In order to avoid many calculations and big numbers, we can let $\;y=(x-5)^2-62\,$ and substitute it in the OP’s equation:

$\dfrac1{y+8}+\dfrac1{y-8}-\dfrac2{y-32}=0\;\;,$

$\dfrac{2y}{y^2-64}-\dfrac2{y-32}=0\;\;,$

$\require{cancel}\dfrac{2\left(\!\color{#8888FF}{\cancel{\color{black}{y^2}}}\!-32y-\!\color{#8888FF}{\cancel{\color{black}{y^2}}}\!+64\right)}{(y^2-64)(y-32)}=0\;\;,\quad$ hence ,

$y=2\;,\quad$ consequently ,

$(x-5)^2=64\;\;,$

$x=5\pm8\;\;,$

so the sum of the solutions is $\,10\,.$

Answer 3

I had a (very slightly) different solution, but also using Vieta's formulas.

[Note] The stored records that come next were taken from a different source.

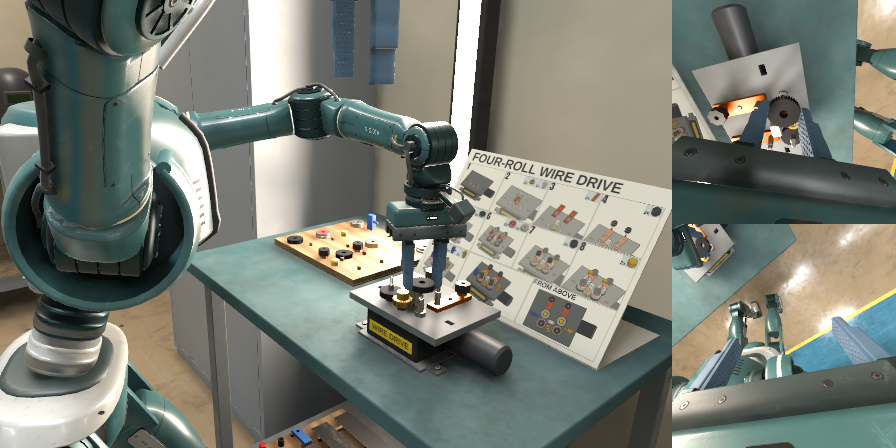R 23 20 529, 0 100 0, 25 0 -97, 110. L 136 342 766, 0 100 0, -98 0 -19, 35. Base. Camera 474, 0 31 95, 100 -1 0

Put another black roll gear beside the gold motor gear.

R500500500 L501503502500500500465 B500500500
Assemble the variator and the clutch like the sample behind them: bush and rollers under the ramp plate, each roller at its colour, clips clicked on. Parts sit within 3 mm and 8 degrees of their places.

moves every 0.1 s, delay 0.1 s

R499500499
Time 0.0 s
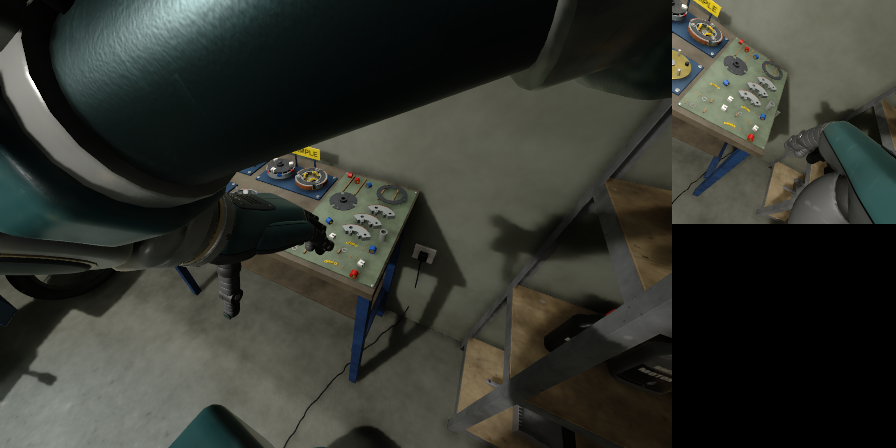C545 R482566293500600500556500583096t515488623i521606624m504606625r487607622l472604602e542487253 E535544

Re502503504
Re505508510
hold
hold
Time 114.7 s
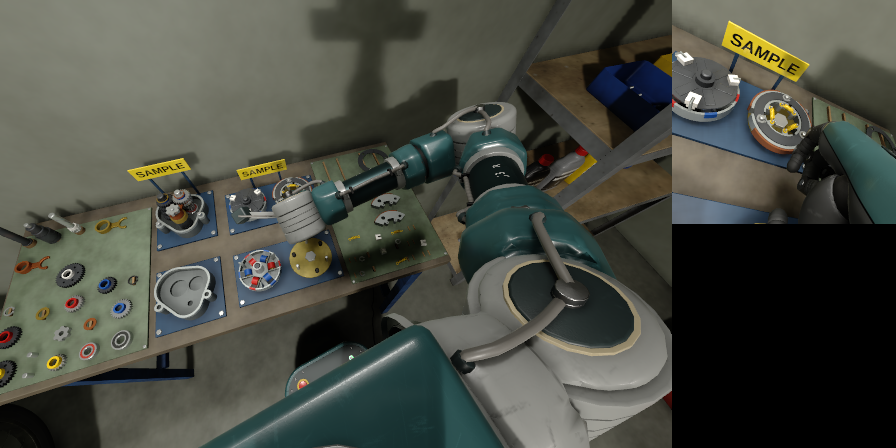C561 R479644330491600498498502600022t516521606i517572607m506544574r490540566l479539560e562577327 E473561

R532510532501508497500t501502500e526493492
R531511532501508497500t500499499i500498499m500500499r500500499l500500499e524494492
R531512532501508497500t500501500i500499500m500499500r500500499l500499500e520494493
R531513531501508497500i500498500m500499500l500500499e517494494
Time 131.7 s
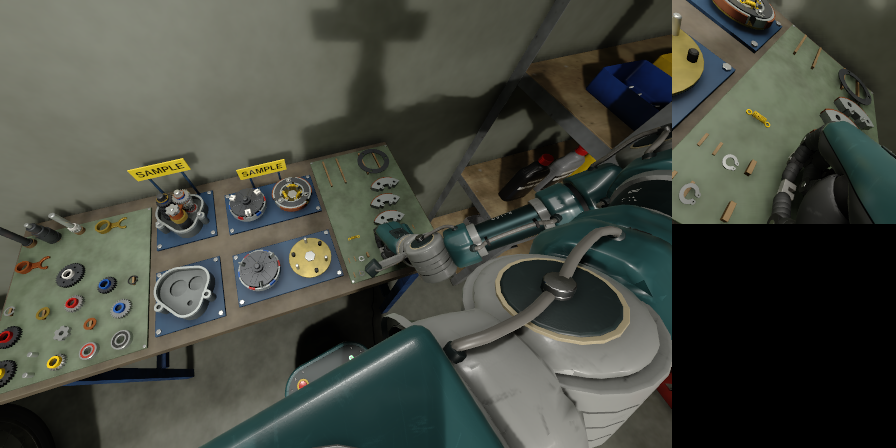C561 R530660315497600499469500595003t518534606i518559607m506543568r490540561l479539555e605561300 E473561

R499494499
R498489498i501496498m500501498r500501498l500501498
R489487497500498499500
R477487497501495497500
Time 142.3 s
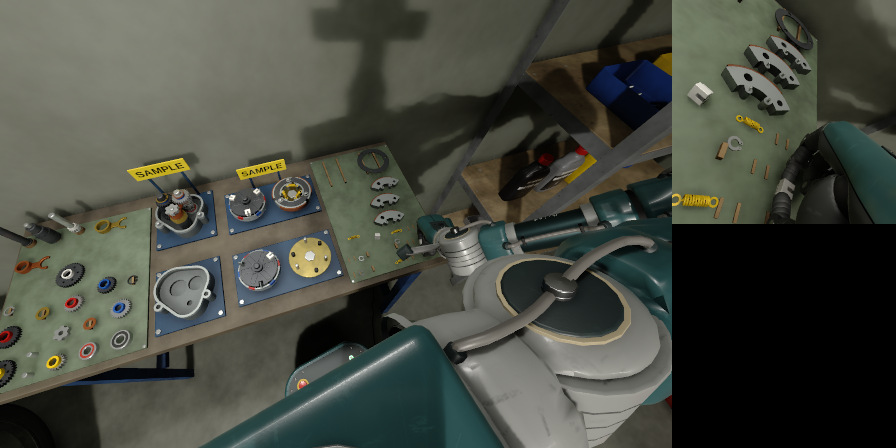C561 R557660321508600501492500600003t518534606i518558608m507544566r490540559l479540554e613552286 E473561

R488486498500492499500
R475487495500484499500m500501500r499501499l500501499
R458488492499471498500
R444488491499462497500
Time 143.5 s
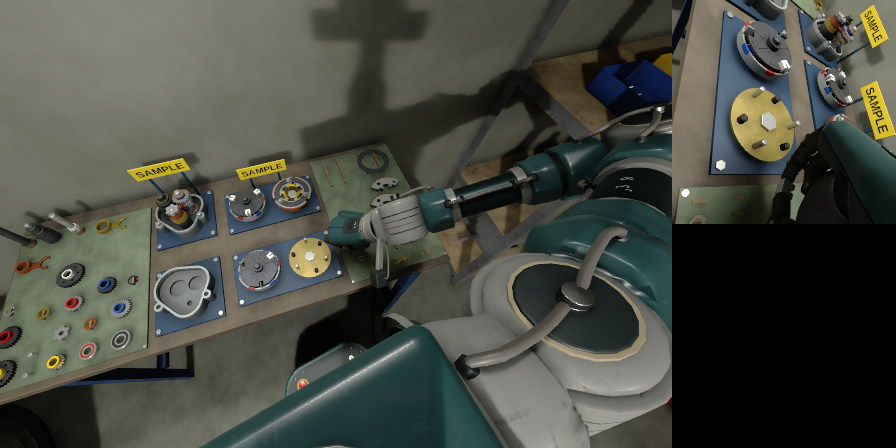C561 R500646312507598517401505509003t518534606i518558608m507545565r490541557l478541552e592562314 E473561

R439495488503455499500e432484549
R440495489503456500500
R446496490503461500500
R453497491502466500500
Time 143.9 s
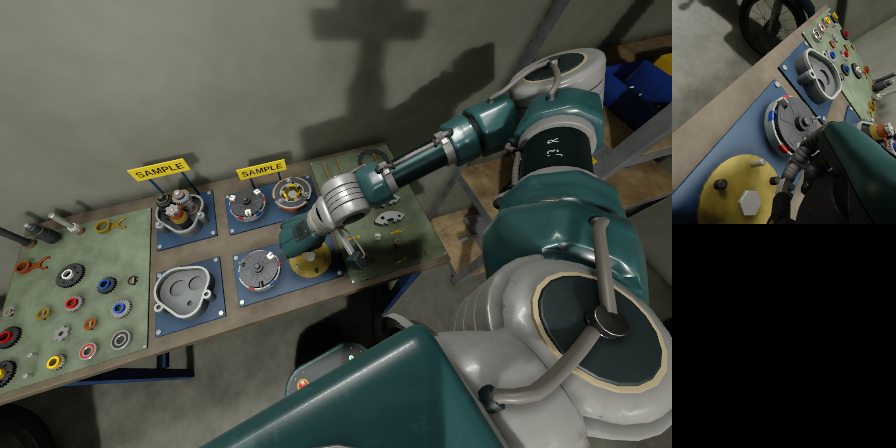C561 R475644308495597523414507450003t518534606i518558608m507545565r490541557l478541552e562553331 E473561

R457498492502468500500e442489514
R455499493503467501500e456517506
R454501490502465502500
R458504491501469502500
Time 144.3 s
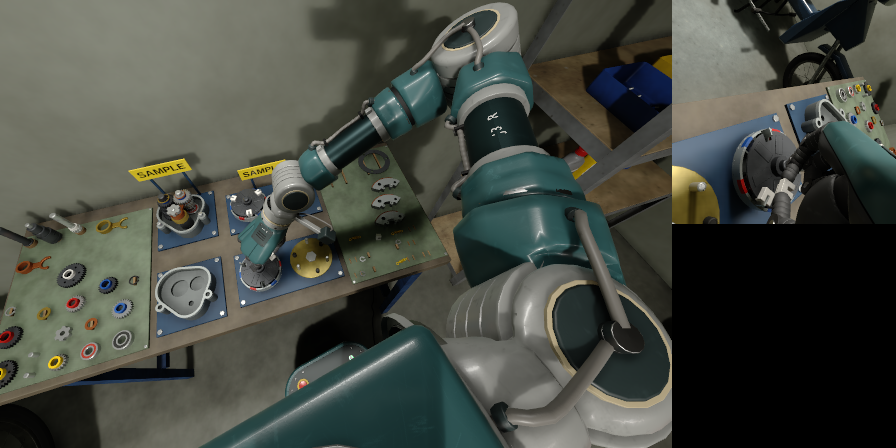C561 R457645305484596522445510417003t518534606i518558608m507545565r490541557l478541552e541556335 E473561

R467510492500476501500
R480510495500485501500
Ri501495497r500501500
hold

We may assume the denominators are not equal to zero, and multiply everything by the product of the three. We get \begin{align} &(x^2-10x-45)(x^2-10x-69)\\ +\,\ &(x^2-10x-29)(x^2-10x-69)\\ - 2\,&(x^2-10x-29)(x^2-10x-45) = 0 \end{align} We can interpret each product as a difference of squares, in the following fashion: \begin{align} (x^2-10x-45)(x^2-10x-69) &= \big[(x^2-10x-57)+12\big]\big[(x^2-10x-57)-12\big] \\ &= (x^2-10x-57)^2-12^2\\ (x^2-10x-29)(x^2-10x-69) &= \big[(x^2-10x-49)+20\big]\big[(x^2-10x-49)-20\big] \\ &= (x^2-10x-49)^2-20^2\\ (x^2-10x-29)(x^2-10x-45) &= \big[(x^2-10x-37)+8\big]\big[(x^2-10x-37)-8\big] \\ &= (x^2-10x-37)^2-8^2\\ \end{align}

Plugging these three expressions in, we can assign to both $(x^2-10x-57)^2$ and $(x^2-10x-49)^2$ one copy of $-(x^2-10x-37)^2$ (because we have a $-2$ coefficient in front of the third product). Applying the difference of squares again (now writing it as a product) and simplifying (if I'm not mistaken, we simply divide by 16), we get the equation $4x^2-40x-199=0$. Since $a$ and $b$ are the roots, their sum equals $-\frac{-40}{4} = 10$.